Minuscule 859
- Text: Gospel of Luke †
- Date: 16th century
- Script: Greek
- Now at: Vatican Library
- Size: 22 cm by 14.5 cm
- Type: Byzantine text-type
- Category: none
- Note: commentary

= Minuscule 859 =

Minuscule 859 (in the Gregory-Aland numbering), Ν^{λ50} (von Soden), is a 16th-century Greek minuscule manuscript of the New Testament on parchment. The manuscript has not survived in complex context.

== Description ==

The codex contains the text of the Gospel of Luke 12:32-24:53 on 261 parchment leaves (size ).
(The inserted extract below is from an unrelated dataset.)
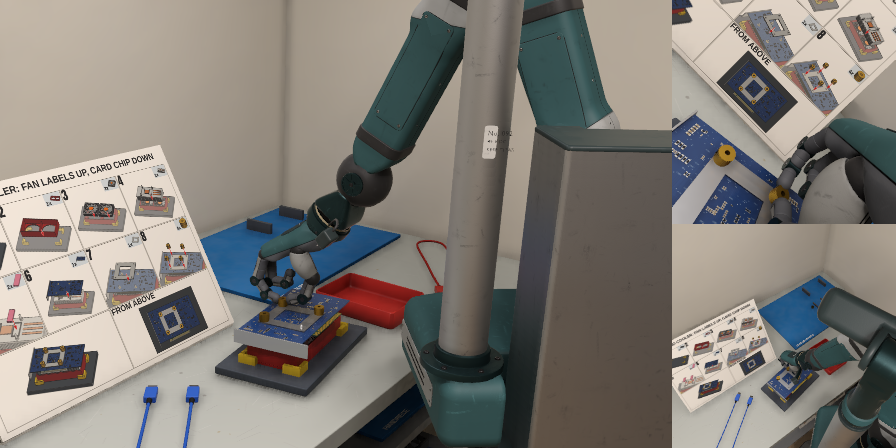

The text is written in one column per page, 25 lines per page.
According to F. H. A. Scrivener and C. R. Gregory it was written on paper, but according to Aland on parchment. It contains a commentary.

== Text ==
Kurt Aland did not place the Greek text of the codex in any Category.
It was not examined by the Claremont Profile Method.

== History ==

Scrivener dated the manuscript to the 15th century, Gregory dated it to the 16th century. Currently the manuscript is dated by the INTF to the 16th century.

The manuscript was added to the list of New Testament manuscripts by Scrivener (672^{e}) and Gregory (859^{e}). Gregory saw it in 1886.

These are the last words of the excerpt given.